С каждым годом Модест Одинаров делал шаг по лестнице в небо, и ему уже казалось, что он видит все, как мальчишка, залезший на крышу. Мир перед ним лежал как на ладони, в нем все было просто и ясно: сильных любят, слабых топчут, а богатым все можно. Однако в группе он столкнулся с новыми людьми и понял, что видел не мир, а мирок. «Мир огромный, – думал он, – но его не надо бояться». Он стал всерьез размышлять о том, чтобы завербоваться в какую-нибудь дальнюю экспедицию – мыть золото или искать нефть. Иногда, как в детстве, когда разглядывал географический атлас, он представлял, что уедет в жаркие страны, где растут пальмы, и станет охотником на львов. «Какая глупость», – краснел он. А потом снова возвращался в мыслях к забытому богом углу, джунглям или прериям, где видел себя среди скачущих на мустангах туземцев. Ночами по стенам бегали лиловые пятна от дрожавшей занавески, а узкие полоски света от проезжавших машин, расширяясь, вдруг охватывали весь потолок, и Модест Одинаров, глядя на них, видел пылинку, летевшую в необъятных космических просторах. У него прорезался третий глаз, которым он видел своего начальника, тратившего молодость неизвестно на что, видел свою заросшую бурьяном могилу, на которую будет некому принести цветы. Модест Одинаров запускал тогда в стену подушкой, и тишину в его комнате разрезал смех, похожий на звон разбившегося стекла. Засыпал он, когда ночь шла уже на убыль, а утром, тщательно намыливая кисточкой ввалившиеся щеки, так что пена густо стекала на подбородок, видел в зеркале чужое лицо, неподвижное, истрепанное, будто на портрете, исхлестанном ветром, иссеченном дождем и задвинутом в глубь антикварной лавки. Оно проступало словно из тени, бесцветное, тусклое, и только глаза чернели на нем, как угольки. Модест Одинаров по-прежнему ходил на работу, а прогулки совершенно забросил, вечерами жадно припадая к монитору. Он читал о чужих жизнях, как в детстве примеряя их на свою, делился своим одиночеством, отчаянием, рассказывал о тайных желаниях, которые, облекаясь в слова, становились ясными ему самому, он откровенничал с теми, кто был за тридевять земель, но заменил ему близких.

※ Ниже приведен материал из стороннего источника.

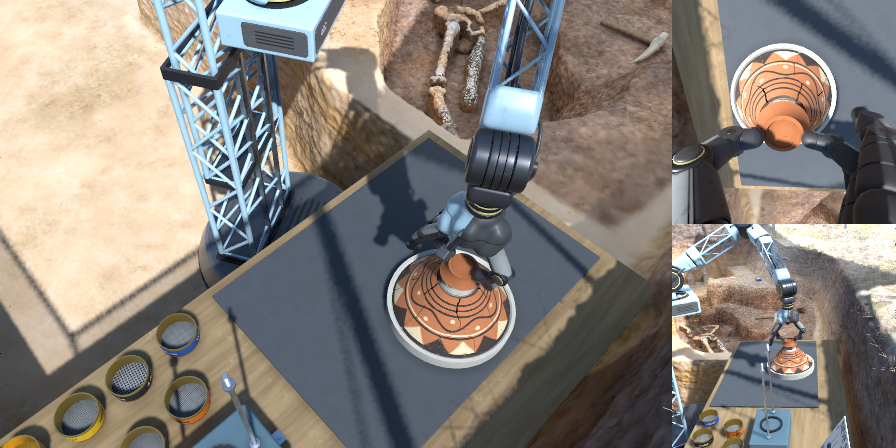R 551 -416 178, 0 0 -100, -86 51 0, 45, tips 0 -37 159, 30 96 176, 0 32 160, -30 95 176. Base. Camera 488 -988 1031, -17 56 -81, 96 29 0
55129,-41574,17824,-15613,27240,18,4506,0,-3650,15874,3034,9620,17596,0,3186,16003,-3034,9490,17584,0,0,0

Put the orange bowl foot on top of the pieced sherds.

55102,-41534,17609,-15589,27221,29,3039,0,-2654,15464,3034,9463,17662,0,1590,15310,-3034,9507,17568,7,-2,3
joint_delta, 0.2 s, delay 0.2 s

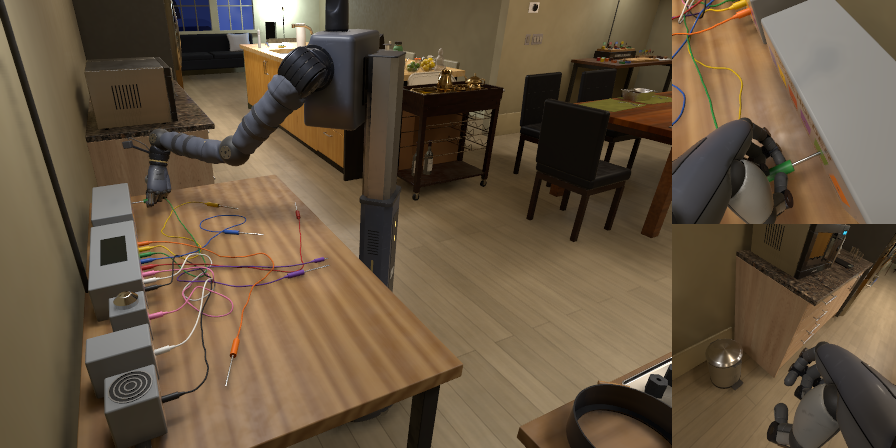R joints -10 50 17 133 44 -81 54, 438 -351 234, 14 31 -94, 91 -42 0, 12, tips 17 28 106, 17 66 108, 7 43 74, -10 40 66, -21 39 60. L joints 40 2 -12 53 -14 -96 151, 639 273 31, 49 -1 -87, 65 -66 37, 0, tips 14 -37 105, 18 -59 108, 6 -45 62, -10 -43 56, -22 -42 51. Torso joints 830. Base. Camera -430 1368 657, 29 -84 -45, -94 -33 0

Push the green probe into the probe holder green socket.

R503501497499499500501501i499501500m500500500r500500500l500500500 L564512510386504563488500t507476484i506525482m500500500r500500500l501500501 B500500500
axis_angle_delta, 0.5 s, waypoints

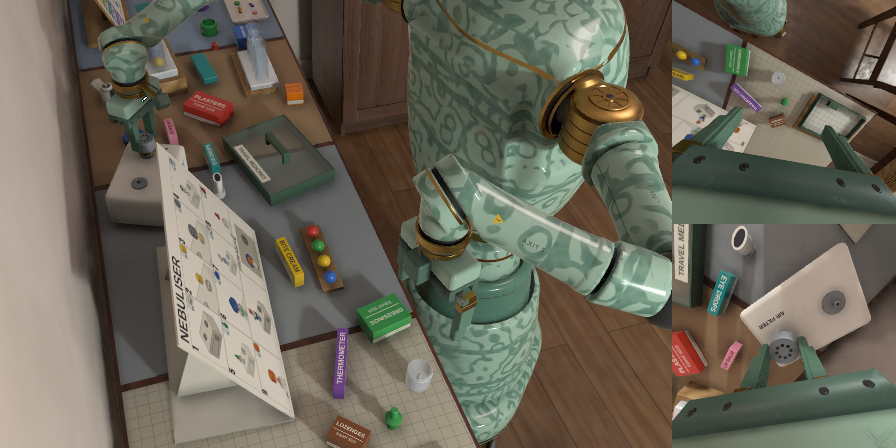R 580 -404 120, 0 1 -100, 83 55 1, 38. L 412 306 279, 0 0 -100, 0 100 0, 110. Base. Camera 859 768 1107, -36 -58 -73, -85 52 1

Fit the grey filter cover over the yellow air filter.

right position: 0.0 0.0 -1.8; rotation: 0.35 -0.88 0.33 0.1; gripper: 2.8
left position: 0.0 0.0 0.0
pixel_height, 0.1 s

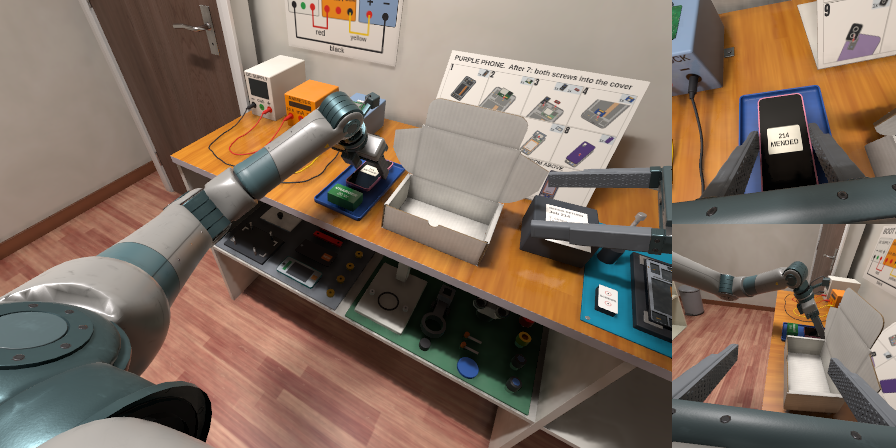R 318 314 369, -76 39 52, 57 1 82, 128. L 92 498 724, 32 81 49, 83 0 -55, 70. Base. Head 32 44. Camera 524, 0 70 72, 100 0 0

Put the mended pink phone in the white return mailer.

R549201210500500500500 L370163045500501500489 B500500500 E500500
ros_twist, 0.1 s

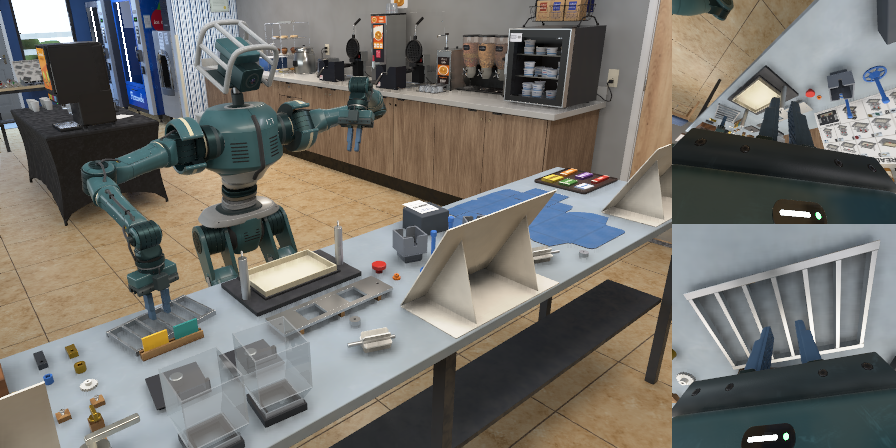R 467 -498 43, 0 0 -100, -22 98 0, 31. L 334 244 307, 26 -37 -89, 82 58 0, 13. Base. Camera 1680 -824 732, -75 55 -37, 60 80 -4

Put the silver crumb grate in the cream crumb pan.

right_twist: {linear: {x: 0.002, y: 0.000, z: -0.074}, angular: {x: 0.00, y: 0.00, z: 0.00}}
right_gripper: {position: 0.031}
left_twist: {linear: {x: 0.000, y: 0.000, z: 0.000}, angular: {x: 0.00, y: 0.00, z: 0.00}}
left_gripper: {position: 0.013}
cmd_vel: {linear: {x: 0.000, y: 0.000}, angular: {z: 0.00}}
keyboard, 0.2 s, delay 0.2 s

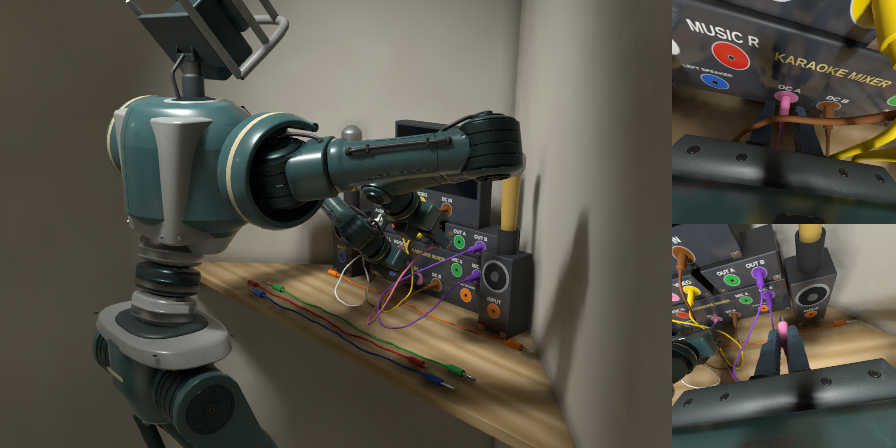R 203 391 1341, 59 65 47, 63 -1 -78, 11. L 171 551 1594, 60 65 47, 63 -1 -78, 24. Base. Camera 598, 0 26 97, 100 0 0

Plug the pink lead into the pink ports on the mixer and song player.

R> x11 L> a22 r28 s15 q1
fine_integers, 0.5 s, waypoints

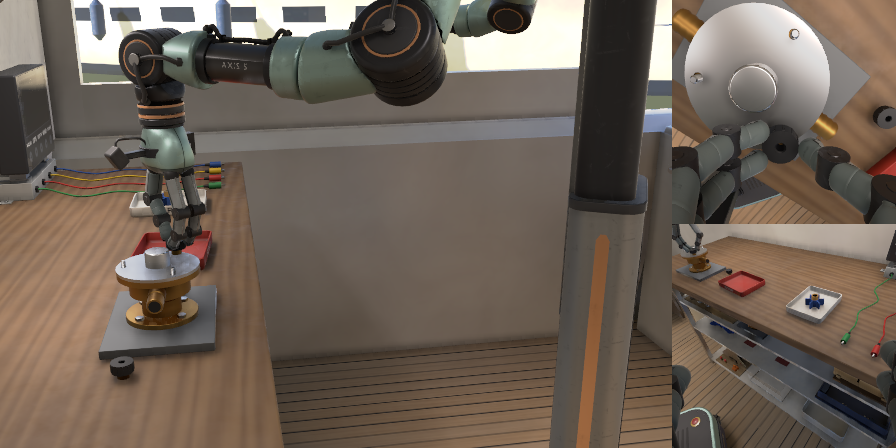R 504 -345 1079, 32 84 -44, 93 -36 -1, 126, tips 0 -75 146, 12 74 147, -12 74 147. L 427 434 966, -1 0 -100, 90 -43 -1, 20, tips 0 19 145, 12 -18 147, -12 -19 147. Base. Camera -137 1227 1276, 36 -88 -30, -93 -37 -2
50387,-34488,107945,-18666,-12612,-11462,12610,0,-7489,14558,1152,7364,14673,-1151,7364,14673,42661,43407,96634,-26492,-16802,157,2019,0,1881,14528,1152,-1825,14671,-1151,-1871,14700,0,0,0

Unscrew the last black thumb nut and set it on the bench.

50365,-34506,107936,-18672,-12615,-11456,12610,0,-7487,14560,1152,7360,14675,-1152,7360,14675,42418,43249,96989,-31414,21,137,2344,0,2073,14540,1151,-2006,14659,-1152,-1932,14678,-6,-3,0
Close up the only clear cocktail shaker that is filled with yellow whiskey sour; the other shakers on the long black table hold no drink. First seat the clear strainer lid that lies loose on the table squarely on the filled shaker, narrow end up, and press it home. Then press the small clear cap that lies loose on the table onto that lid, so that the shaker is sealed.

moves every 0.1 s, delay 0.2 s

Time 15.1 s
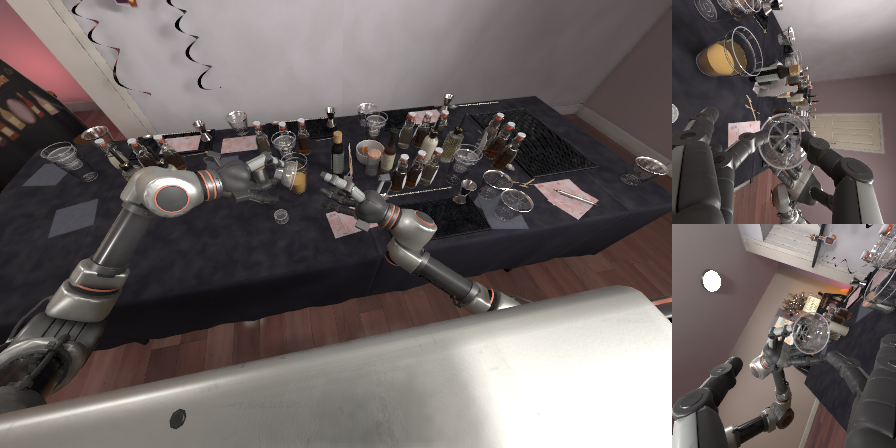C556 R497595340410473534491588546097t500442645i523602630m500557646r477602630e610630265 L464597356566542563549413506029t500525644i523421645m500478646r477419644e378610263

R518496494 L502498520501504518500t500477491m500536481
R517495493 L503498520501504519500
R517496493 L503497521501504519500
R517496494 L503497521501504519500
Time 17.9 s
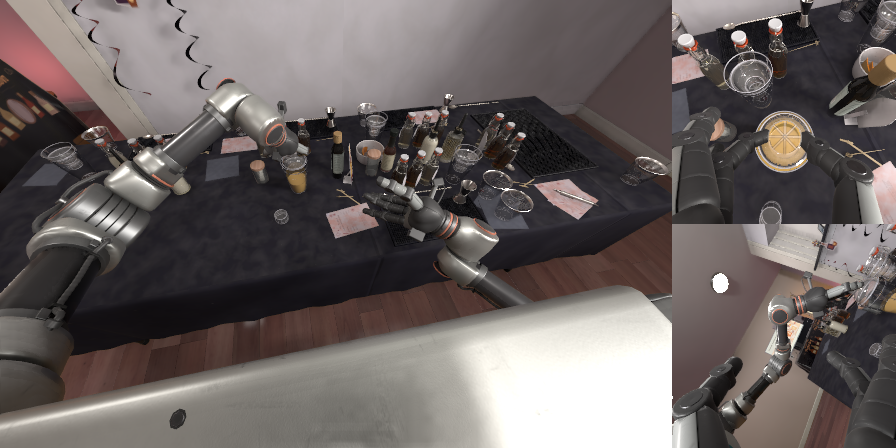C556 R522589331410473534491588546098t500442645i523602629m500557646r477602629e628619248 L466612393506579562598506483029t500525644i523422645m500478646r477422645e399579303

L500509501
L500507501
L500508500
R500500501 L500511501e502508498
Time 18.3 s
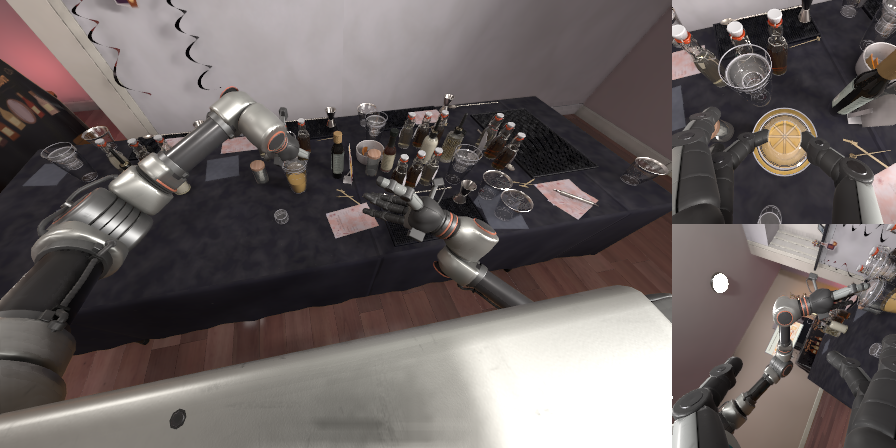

Однажды бессонной ночью Модест Одинаров долго смотрел на мигавшие за окном звезды, несколько раз ходил на кухню пить чай, а потом, сев за клавиатуру, написал:
«В детстве меня отправили раз в летний лагерь, где я посреди срока сильно простудился. Мне прописали горькую микстуру, постельный режим и отселили в отдельный бокс. Хорошо помню маленькие окна, завешенные от жары марлей, ползавших по ней мух, обои со всадниками, которые скакали вместе с моей температурой, помню доносившиеся крики моих товарищей, гонявших мяч, так что у них не было времени меня навестить. В своей одиночке я чувствовал себя как в зачумленном бараке, став неприкасаемым, наблюдал со стороны жизнь, которую вел еще вчера, – вот пошли строем завтракать, вот лагерь стих, значит, всех повели на реку, вот звучит горн, объявляя тихий час. Выпав из привычного распорядка, как птенец из гнезда, я чуть не плакал, ощущая себя брошенным, забытым, ненужным. Я вдруг стал лишним в счастливом прекрасном мире, от которого был отгорожен стенами изолятора. Иногда мне кажется, я до сих пор из него не вышел».